In the “Results” section the authors perform informal statistical model comparisons and summarize their conclusion about the parameters which govern the disease’s transmission. Apart from point estimates, they also report “credible intervals”. It should be clarified whether equal-tailed or highest posterior density intervals were used. If the latter, then the method used to obtain them should be specified.

In both Tables 1 and 2 credibility intervals for a parameter named as “Infectivity Factor” are given; nevertheless, the definition of this parameters is not given in the text. On the other hand, an “infectivity ratio” parameter is given in the text but is not shown in any of the tables; perhaps they are the same? Regarding the predictive maps which are given in the paper, a connection between the infectiousness of a specific farm j to all farms i, i.e. Equation (12), and the basic farm-specific reproductive number R0 could have been made (Figures 4 and 5).
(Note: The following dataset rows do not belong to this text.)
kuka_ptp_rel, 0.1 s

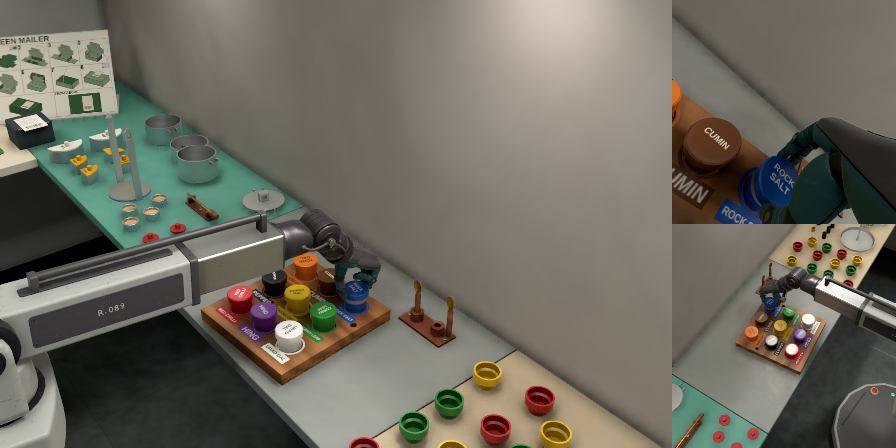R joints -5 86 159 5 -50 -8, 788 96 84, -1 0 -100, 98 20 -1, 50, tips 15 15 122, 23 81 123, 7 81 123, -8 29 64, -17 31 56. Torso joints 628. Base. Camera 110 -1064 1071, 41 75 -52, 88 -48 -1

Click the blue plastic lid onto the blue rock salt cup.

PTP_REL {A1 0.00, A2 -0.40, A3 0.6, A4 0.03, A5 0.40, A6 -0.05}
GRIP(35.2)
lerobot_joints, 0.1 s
The authors present a simple method to predict how many farms, particularly DCs or CPs were infected but according to their model not diagnosed. This is done by weighting the probability of exposure time (T) prior to culling for a proactively culled farm with the distribution of time infection-report. In general, such an idea, seems very interesting since it will allow assessment of the adopted proactive culling policy. Nevertheless, it would have been better if the method was explained in more detail. For instance, is the following quantity evaluated:

Pr(0<Exposure Time<Time from Infection to Report) ?
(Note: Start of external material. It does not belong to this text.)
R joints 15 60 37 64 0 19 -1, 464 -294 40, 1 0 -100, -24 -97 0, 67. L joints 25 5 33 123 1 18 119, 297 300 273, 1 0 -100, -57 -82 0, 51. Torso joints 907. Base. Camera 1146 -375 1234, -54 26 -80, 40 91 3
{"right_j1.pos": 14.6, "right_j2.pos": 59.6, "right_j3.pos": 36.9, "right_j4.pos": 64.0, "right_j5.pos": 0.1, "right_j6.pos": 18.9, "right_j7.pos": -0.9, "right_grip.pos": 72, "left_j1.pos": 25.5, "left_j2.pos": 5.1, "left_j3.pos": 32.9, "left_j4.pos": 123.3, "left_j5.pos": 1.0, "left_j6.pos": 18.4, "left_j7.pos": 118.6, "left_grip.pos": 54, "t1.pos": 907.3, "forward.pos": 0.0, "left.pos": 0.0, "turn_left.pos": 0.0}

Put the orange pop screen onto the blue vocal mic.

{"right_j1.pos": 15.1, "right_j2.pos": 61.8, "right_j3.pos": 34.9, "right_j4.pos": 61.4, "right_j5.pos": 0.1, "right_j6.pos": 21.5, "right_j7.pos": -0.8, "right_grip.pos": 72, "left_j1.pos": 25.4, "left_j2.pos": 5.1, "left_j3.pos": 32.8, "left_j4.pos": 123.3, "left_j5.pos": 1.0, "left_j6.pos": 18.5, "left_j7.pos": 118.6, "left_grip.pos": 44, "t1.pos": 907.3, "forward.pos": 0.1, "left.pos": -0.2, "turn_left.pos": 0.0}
If yes, are these probabilities estimated for every single DC or CP? In the Conclusions section the authors claim that “ ... it is almost certain that only a small proportion of the DCs and CPs culled were infected”. If such a statement is not based on their derived results, then further sufficient justification for it is needed.

References •

• Hastings, W. K. (1970), ”Monte Carlo sampling methods using Markov chains and their applications” Biometrika, 57, 97-109
• Metropolis, N., Rosenbluth, A. W., Rosenbluth, M. N., Teller, A. H. & Teller, E. (1953), ”Equations of state calculations by fast computing machines,” Journal of Chemical Physics, 21, 1087-92
• O’Neill, P. D. and Roberts, G. O. (1999). Bayesian inference for partially observed stochastic epidemics. J. Roy. Statist. Soc. Ser. A, 162:121-129
• Roberts, G. O., Gelman, A., Gilks, W. R. (1997), ”Weak Convergence and Optimal Scaling of Random Walk Metropolis Algorithms,” Annals of Applied Probability, 7, 110-120”
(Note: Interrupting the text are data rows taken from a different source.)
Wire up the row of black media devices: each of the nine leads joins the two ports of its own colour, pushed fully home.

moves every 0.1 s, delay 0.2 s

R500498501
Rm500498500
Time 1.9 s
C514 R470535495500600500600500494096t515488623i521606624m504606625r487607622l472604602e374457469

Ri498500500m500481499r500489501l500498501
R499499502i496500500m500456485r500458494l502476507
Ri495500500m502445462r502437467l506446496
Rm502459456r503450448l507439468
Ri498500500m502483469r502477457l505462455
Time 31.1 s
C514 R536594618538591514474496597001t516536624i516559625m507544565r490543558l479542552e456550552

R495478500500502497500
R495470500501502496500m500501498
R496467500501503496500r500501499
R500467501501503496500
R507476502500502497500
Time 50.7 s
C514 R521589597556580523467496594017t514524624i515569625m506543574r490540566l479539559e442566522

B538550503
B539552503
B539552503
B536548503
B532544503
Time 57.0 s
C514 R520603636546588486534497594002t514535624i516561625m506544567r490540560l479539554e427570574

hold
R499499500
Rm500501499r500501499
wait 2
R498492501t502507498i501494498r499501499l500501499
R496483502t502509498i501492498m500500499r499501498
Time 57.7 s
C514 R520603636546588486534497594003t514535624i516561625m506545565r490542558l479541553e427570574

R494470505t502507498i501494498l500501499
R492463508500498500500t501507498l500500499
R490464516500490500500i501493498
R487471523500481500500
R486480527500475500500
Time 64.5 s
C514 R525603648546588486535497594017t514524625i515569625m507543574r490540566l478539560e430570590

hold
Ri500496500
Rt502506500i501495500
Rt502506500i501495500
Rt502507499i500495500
Comments on first revision
“The authors have made some changes to the paper which was originally submitted. They have corrected the typos, expanded some of the model equations and rephrased some sentences in order the text to become more coherent and clearer to the reader. They also explained in more detail in this revised version their method to predict how many farms of unobserved infectious status, particularly DCs or CPs, were infected. Nevertheless it is still not very transparent how the assortative parameter ρ is related between-species and between-farm mixing. It might be helpful to see how Equation 1.2 changes when the parameter ρ is inserted and this could possibly explain intuitively its usage.

Regarding the sensitivity analysis presented in the last section. By adopting a Bayesian inference and using data augmentation techniques such as those cited in the paper, the problem of not observing the infection times can be overcome. Moreover, inference whether CPs or DCs were infectious before culling can also be drawn using similar methodology. Nevertheless, this is not an easy task due to the high dimension of the data and requires indeed non−standard MCMC methods and techniques.

Nevertheless, randomising the infectious times (by adding some random Gaussian noise) shouldn’t massively affect the point estimates of the model parameters, such as relative infectivity and susceptibility.

What it might affect, is the uncertainty about these estimates. Therefore, apart from showing point estimates which are obtained from the different simulations, it might be worth showing (approximate) credible intervals as well.”

N.B. These are the general comments made by the reviewer when reviewing this paper in light of which the manuscript was revised before publication. Specific points addressed during revision of the paper are not shown.